Assume f(x) and g(x) are convex functions. Our goal is minimization of f(x)/g(x). The f(x)/g(x) function is convex or concave depends on its parameters. Is it right to substitute it whit minimizing f(x) while maximizing g(x) and if CVX can implement this problem?

What you are describing is incorrect in general. If f(x) and g(x) are both convex, then f(x)/g(x) is not necessarily either convex or concave. For example, let f(x) = x and g(x) = -log(x). Then f(x)/g(x) is neither convex nor concave, as can easily be seen by examining the sign of its second derivative for various values of x. It would not be correct to minimize f(x) and maximize g(x), since the optimal value of x will generally not be the same.

Can you provide a detailed concrete example of what you are talking about? Perhaps you have a specific class of problems for which the ratio is convex and to which CVX can be applied?

thank you for your reply. In my problem X is a symmetric matrix. f(X) and g(X) are the abs of smallest and the largest eigenvalues of X respectively.
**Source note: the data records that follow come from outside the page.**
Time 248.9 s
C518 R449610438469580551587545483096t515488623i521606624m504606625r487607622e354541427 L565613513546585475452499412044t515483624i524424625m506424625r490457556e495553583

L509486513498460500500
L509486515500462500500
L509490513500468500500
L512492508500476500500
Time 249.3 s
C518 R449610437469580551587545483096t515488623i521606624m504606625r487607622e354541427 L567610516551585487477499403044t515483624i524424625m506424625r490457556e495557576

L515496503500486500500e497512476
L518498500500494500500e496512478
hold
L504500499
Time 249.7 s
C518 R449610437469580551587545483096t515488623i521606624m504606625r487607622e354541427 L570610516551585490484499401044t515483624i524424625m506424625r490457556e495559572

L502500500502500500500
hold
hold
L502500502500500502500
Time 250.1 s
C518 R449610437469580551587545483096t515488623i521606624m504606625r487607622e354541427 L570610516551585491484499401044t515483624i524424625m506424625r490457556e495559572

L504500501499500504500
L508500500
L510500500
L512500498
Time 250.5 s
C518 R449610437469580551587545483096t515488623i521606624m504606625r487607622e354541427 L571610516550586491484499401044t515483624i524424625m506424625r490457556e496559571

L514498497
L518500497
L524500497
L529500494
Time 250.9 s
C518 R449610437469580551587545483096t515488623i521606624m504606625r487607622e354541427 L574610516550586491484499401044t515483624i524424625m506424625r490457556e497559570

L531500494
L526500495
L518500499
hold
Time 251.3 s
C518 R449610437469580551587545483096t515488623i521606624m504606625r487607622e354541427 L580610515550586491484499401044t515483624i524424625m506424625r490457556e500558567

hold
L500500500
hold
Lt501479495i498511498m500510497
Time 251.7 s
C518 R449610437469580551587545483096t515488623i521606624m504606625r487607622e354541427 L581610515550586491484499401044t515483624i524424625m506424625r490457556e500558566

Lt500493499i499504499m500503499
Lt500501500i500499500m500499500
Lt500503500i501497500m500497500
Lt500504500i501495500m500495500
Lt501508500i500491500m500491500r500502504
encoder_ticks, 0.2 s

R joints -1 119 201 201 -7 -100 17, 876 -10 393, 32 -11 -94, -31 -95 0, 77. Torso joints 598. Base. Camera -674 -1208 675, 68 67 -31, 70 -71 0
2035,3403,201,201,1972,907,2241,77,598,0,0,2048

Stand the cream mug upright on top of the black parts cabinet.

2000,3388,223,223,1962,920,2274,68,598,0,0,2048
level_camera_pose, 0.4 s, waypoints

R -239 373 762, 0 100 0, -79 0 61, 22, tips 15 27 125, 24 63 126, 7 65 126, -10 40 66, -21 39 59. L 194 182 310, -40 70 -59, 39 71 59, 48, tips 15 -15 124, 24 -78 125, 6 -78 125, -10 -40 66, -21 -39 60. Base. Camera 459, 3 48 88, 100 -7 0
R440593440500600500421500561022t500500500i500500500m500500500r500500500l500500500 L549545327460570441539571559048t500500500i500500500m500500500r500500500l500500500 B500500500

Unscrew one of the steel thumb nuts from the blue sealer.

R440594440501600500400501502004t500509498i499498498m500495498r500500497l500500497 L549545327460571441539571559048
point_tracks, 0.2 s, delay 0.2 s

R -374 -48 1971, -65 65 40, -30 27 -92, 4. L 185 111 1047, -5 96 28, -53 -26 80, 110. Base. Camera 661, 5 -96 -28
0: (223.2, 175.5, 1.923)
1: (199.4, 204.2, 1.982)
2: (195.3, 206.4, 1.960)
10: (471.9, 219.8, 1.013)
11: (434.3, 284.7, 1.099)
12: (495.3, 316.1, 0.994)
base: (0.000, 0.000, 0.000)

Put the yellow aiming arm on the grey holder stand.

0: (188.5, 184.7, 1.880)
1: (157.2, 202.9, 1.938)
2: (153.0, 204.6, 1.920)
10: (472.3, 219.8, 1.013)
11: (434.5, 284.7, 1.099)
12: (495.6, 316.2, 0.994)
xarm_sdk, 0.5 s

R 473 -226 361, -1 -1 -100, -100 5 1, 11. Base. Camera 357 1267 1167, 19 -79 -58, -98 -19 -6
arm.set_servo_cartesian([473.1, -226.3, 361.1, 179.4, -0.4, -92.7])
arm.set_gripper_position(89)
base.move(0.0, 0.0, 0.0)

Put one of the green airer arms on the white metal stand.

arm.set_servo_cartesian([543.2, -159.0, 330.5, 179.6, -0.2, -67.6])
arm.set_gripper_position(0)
I want to minimize f(X)/g(x)

This problem does not even fall into the description in your first post. If X is positive semii-definite, f(x) is concave and g(x) is convex. if X is negative semi-definite, f(x) is convex and g(x) is concave. In neither case, nor the more general case in which X could be indefinite, is f(x)/g(x) convex.

Your objective function, f(x)/g(x) is the reciprocal of the 2-norm condition number. That is a non-convex function. Even if you have a typo and mean your objective to the the 2-norm condition number, that is also non-convex. You can attempt to optimize this using a local nonlinear optimizer, and given the possibility of repeated eigenvalues, the objective function could be non-smooth (non-differentiable at repeated eigenvalues). See http://www.math.univ-toulouse.fr/~marechal/MinimizingCondition.pdf which address minimizing 2-norm condition number for positive semi-definite matrices (not maximizing it as, barring a typo, you seem to want to do), and of course you haven’t restricted the matrix to be positive semi-definite. See also http://www.math.toronto.edu/shub/Convexity%20Properties%20of%20the%20Condition%20Number.pdf and http://perso.math.univ-toulouse.fr/dedieu/files/2012/04/BDMSIISIMAX.pdf .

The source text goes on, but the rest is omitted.